In order to control the myoelectric artificial limb, it is very important to extract the effective features to characterize the SEMG signals [2, 3]. So far, many feature extraction methods have been presented for the classification of SEMG signals. Boostani et al. [4–6] extracted some time-domain features of the SEMG signals from upper limb for the control of myoelectric prostheses, such as amplitude, zero crossings, the integral absolute value, variance, and EMG histogram. Farina and Merletti [7] extracted the frequency-domain features by using Fourier transform method for the pattern recognition of multichannel SEMG signals, such as the mean frequency and the median frequency of power spectrum. Hu and Nenov [8] used the coefficients of multichannel AR model as the features of SEMG signals and the classification accuracy was over 95%. In addition, because the time-frequency analysis methods, such as short-time Fourier transform, Wigner distribution, wavelet transform, and wavelet packet transform, combined the time-domain and the frequency-domain characteristics of the signal, these methods can fully describe the signal and have been widely used in the pattern recognition of the SEMG signals [9, 10]. Englehart et al. [11–13] extracted the feature set of SEMG signals based on wavelet transform and wavelet packet transform to improve the classification accuracy. Orosco et al. [14] focused on arithmetic mean, median, trimmed mean estimators, and ensemble average of several bispectrum estimators for the continuous classification scheme of five upper limb movements applied to a myoelectric control of a robotic arm and they have achieved a very good classification performance. Arjunan et al. [15, 16] extracted the correlation dimension and the fractal dimension as the features of SEMG signals for the pattern recognition of the fine-motor performance of human hand.

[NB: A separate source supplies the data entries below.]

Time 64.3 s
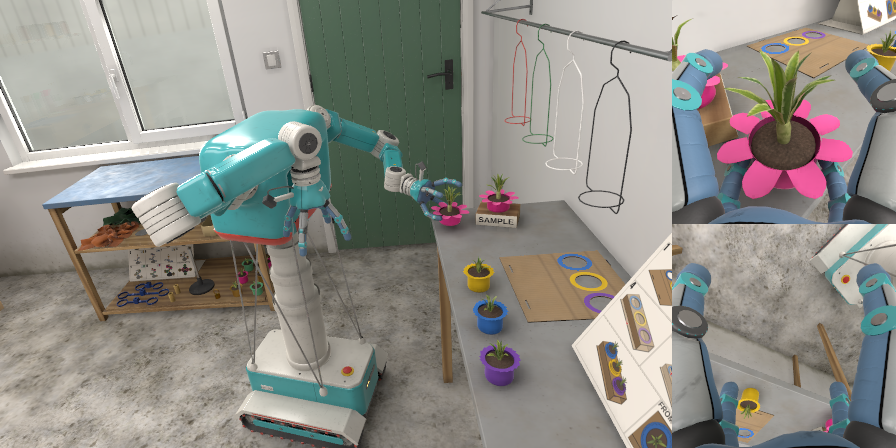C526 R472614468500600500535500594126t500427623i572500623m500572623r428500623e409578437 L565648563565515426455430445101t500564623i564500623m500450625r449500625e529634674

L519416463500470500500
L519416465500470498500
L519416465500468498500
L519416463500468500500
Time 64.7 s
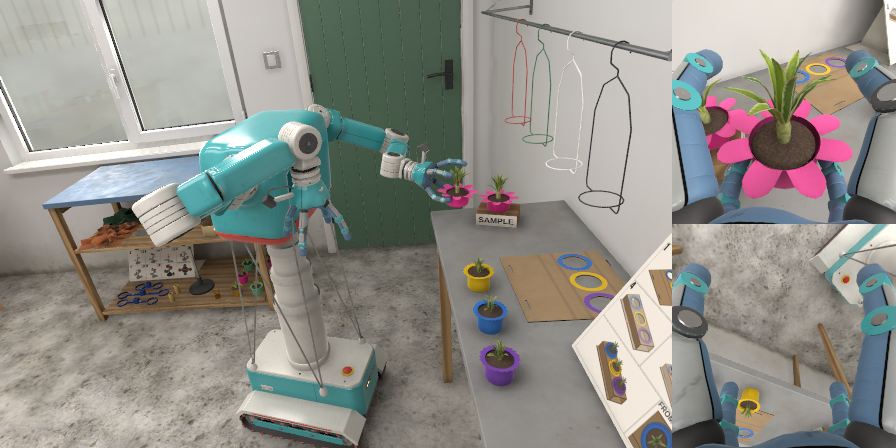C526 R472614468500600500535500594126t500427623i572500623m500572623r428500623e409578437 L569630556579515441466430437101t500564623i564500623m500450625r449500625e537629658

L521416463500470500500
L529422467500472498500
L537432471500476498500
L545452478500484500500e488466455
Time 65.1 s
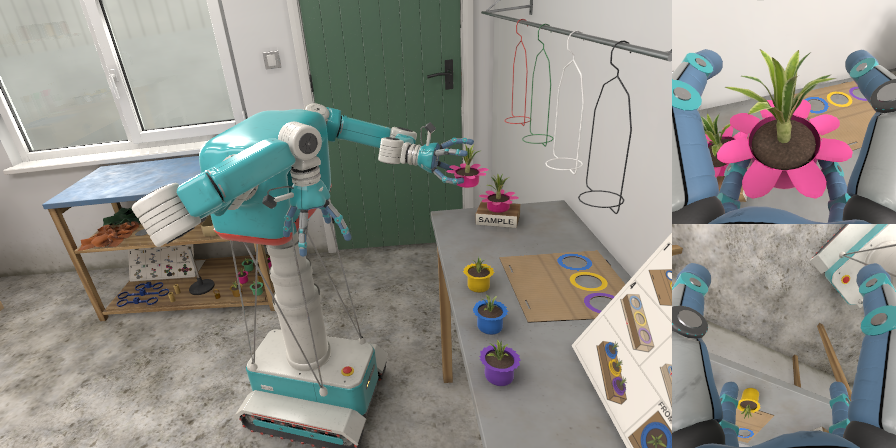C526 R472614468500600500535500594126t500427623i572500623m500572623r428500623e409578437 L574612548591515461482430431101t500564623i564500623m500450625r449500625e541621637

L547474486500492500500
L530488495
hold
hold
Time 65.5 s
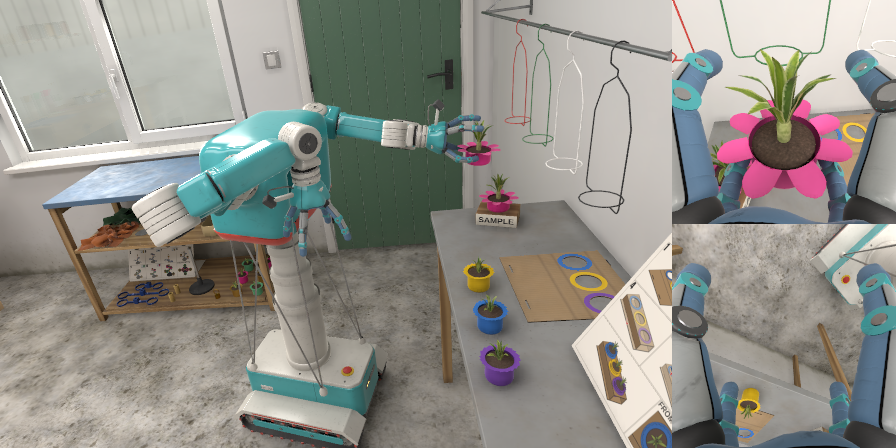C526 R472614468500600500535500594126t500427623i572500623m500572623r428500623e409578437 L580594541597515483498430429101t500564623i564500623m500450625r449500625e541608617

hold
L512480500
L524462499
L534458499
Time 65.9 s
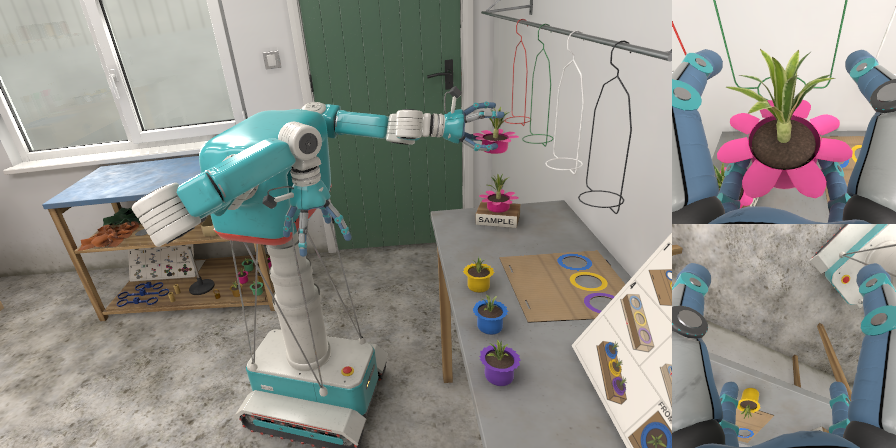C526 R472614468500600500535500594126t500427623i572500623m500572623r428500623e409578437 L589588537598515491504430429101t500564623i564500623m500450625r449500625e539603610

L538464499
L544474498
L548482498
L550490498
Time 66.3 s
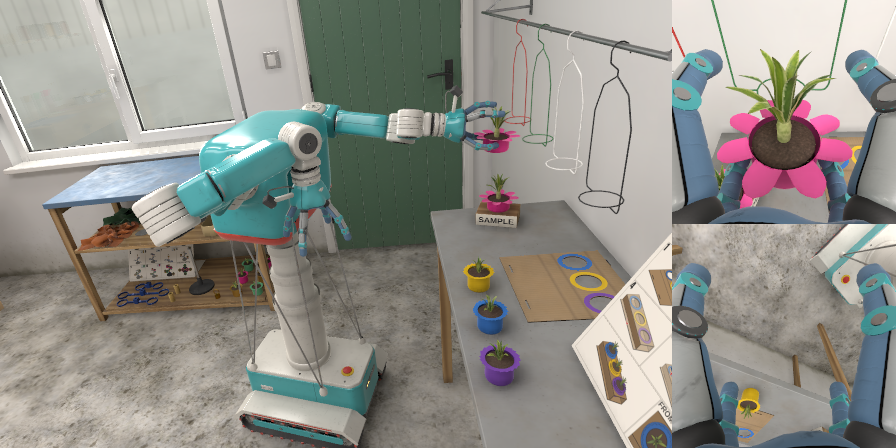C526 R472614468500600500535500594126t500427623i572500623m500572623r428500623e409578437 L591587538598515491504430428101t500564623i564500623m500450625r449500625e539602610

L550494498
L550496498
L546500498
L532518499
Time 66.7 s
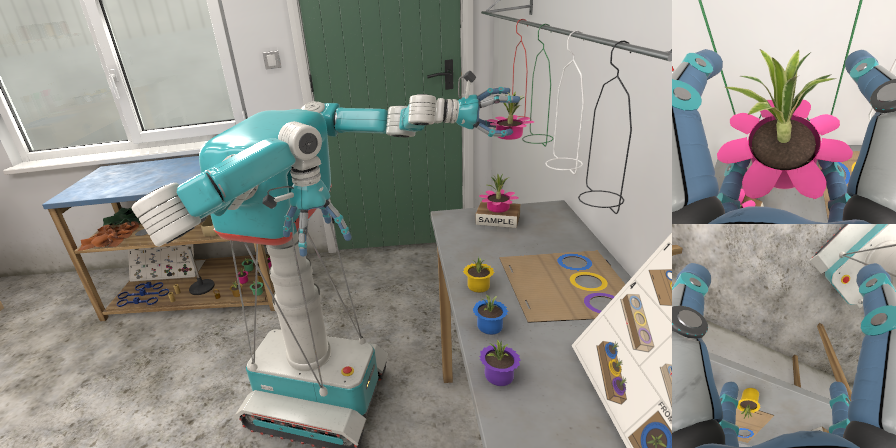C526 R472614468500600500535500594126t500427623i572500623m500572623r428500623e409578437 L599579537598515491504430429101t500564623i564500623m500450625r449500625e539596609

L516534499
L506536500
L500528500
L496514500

In recent years, the feature extraction methods of multichannel SEMG signals mostly focused on the combination of the two or more methods mentioned above [5, 6, 12, 13, 17]. Those combined features can enhance the recognition accuracy of SEMG signals theoretically. However, because some movements inaccurately recognized in a control system for powered prostheses would seriously hurt the amputee and result in a frustrated feeling to the user, it is very essential to investigate the extraction method of effective features from the SEMG signals in order to further improve the classification accuracy. In this study, the relative frequency band energy (RFBE) method based on wavelet packet decomposition was proposed to extract features of SEMG signals for the prosthetic pattern recognition. This approach can provide a simple and effective feature extraction of SEMG signals for the myoelectric prosthetic control system.

2. Materials and Methods

2.1. Subjects and Data Acquisition

A telemetric EMG system (TeleMyo 2400T, Noraxon Inc., Scottsdale, AZ, USA) was used for SEMG data acquisition. The sampling rate of the signals was 1500 Hz for each channel. Differential amplifiers with bandpass filters between 10 and 500 Hz were used to reduce the effects of high frequency noises and low frequency movement artifacts. Four-channel SEMG signals were collected from the extensor digitorum, extensor carpi radialis, palmaris longus, and flexor carpi ulnaris of the right forearm by using four pairs of differential silver-silver chloride disc electrodes (5 mm in diameter) with a center-to-center spacing of 20 mm. The reference electrode was attached to the elbow of a subject. In addition, because the SEMG signals were relatively weak and can be easily submerged in the noise, the exfoliating cream was used to clean the surface skin of forearm of each subject before experiments to reduce the interference generated by the skin impedance.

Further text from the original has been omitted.